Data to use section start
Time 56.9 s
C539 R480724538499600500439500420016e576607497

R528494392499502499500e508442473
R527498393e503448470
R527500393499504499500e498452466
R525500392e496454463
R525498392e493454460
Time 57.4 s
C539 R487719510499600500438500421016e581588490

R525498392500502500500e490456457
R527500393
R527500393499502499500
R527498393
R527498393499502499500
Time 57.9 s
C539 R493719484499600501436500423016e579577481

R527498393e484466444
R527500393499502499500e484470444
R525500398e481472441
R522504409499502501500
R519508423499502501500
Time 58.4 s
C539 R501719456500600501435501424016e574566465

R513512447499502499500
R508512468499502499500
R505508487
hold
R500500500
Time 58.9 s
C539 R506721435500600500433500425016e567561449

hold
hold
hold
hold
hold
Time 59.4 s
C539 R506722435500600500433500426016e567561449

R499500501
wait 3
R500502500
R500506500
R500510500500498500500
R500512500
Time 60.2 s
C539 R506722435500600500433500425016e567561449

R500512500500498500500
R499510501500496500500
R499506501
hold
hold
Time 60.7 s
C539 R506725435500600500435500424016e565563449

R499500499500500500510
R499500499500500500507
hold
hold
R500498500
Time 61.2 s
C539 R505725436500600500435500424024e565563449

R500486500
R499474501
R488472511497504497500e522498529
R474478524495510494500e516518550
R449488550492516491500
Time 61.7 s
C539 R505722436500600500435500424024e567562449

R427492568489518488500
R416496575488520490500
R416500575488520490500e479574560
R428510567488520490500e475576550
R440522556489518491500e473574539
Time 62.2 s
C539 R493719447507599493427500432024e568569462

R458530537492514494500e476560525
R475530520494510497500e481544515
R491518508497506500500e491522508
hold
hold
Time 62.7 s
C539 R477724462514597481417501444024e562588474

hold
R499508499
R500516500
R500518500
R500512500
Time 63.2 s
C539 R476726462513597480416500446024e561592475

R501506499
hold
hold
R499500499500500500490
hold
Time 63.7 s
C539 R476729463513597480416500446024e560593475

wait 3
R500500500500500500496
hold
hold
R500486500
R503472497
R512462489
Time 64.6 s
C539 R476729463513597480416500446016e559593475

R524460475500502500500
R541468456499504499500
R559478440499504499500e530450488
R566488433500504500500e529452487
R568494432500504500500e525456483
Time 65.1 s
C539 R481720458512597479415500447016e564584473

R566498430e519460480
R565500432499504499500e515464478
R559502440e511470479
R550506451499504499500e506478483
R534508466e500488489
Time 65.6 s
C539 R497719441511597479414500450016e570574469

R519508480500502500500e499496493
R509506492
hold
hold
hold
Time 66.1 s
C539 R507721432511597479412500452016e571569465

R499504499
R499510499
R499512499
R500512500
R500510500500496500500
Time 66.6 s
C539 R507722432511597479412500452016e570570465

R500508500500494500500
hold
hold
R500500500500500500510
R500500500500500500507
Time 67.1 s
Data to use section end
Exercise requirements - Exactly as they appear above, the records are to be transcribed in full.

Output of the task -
Time 56.9 s
C539 R480724538499600500439500420016e576607497

R528494392499502499500e508442473
R527498393e503448470
R527500393499504499500e498452466
R525500392e496454463
R525498392e493454460
Time 57.4 s
C539 R487719510499600500438500421016e581588490

R525498392500502500500e490456457
R527500393
R527500393499502499500
R527498393
R527498393499502499500
Time 57.9 s
C539 R493719484499600501436500423016e579577481

R527498393e484466444
R527500393499502499500e484470444
R525500398e481472441
R522504409499502501500
R519508423499502501500
Time 58.4 s
C539 R501719456500600501435501424016e574566465

R513512447499502499500
R508512468499502499500
R505508487
hold
R500500500
Time 58.9 s
C539 R506721435500600500433500425016e567561449

hold
hold
hold
hold
hold
Time 59.4 s
C539 R506722435500600500433500426016e567561449

R499500501
wait 3
R500502500
R500506500
R500510500500498500500
R500512500
Time 60.2 s
C539 R506722435500600500433500425016e567561449

R500512500500498500500
R499510501500496500500
R499506501
hold
hold
Time 60.7 s
C539 R506725435500600500435500424016e565563449

R499500499500500500510
R499500499500500500507
hold
hold
R500498500
Time 61.2 s
C539 R505725436500600500435500424024e565563449

R500486500
R499474501
R488472511497504497500e522498529
R474478524495510494500e516518550
R449488550492516491500
Time 61.7 s
C539 R505722436500600500435500424024e567562449

R427492568489518488500
R416496575488520490500
R416500575488520490500e479574560
R428510567488520490500e475576550
R440522556489518491500e473574539
Time 62.2 s
C539 R493719447507599493427500432024e568569462

R458530537492514494500e476560525
R475530520494510497500e481544515
R491518508497506500500e491522508
hold
hold
Time 62.7 s
C539 R477724462514597481417501444024e562588474

hold
R499508499
R500516500
R500518500
R500512500
Time 63.2 s
C539 R476726462513597480416500446024e561592475

R501506499
hold
hold
R499500499500500500490
hold
Time 63.7 s
C539 R476729463513597480416500446024e560593475

wait 3
R500500500500500500496
hold
hold
R500486500
R503472497
R512462489
Time 64.6 s
C539 R476729463513597480416500446016e559593475

R524460475500502500500
R541468456499504499500
R559478440499504499500e530450488
R566488433500504500500e529452487
R568494432500504500500e525456483
Time 65.1 s
C539 R481720458512597479415500447016e564584473

R566498430e519460480
R565500432499504499500e515464478
R559502440e511470479
R550506451499504499500e506478483
R534508466e500488489
Time 65.6 s
C539 R497719441511597479414500450016e570574469

R519508480500502500500e499496493
R509506492
hold
hold
hold
Time 66.1 s
C539 R507721432511597479412500452016e571569465

R499504499
R499510499
R499512499
R500512500
R500510500500496500500
Time 66.6 s
C539 R507722432511597479412500452016e570570465

R500508500500494500500
hold
hold
R500500500500500500510
R500500500500500500507
Time 67.1 s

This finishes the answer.